Now I had occasion to tell part of this story to a lady of my acquaintance during the intermission of a concert.  This lady is no mathematician, but she is a potter, and she knows circles when she sees them, having daily occasion to ponder their properties.  So I told her of the bus driver and his problem with the trellis.  She knew instantly what sort of trellis he was talking about, by the way, and understood the problem as stated in his words, where I and my poker com­panions had had to ferret it out.

So then I came to the question:  "O.K.  To make a cir­cular plot eight feet across, how much trellis is needed?"

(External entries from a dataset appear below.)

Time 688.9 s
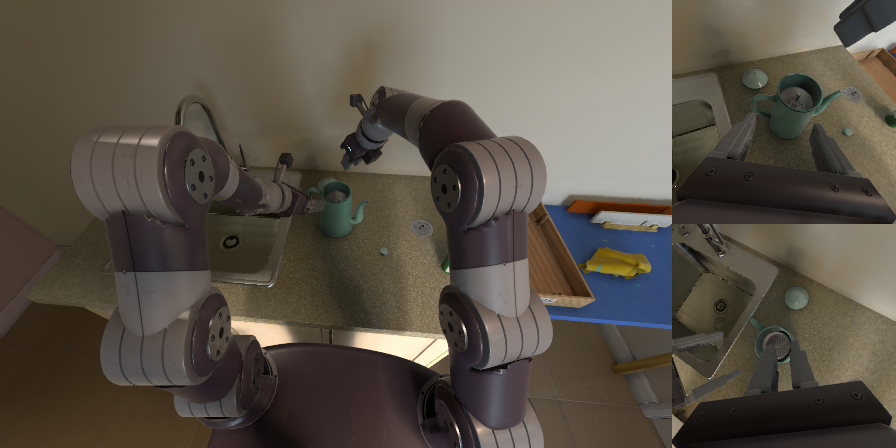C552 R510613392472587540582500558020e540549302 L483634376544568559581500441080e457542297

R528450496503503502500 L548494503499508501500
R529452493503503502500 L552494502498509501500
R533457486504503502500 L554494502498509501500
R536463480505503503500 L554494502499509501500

The lady grew flustered.  "Oh, that's pi, isn't it.  How much is pi?  Do we need pi arr squared, here, or is it two pi arr?  Is it pi that is three and one‑seventh?..."  I stopped her.

"Stop," I said. "Never mind about π and some formula you learned in high school.  That's not what I'm after.  You know what a circle is.  Picture one in your mind.  Imagine it is eight feet across, and you have to walk around its rim.  How far around is it?  Just be reasonable; forget mathematics.  How far around will it be?"

She said, "Why, about twenty‑five feet, I suppose."  I said, "Very good; that's right.  Now how did you get that?"  She couldn't say.  The nearest thing to a calculation she could come up with was this:  that it was plainly more than twice as far around, because going back and forth once was already twice as far, and didn't yet enclose any territory.  So it must be about three.  But she was vague about it.  She relied, I believe, mainly on her memory of what a circle looks like, and her tactile sense, perhaps imagining what becomes of a circular string when unwrapped and measured against a diameter.  She had forgotten to worry about π by then, and was grateful that I was not drilling her in mathematics.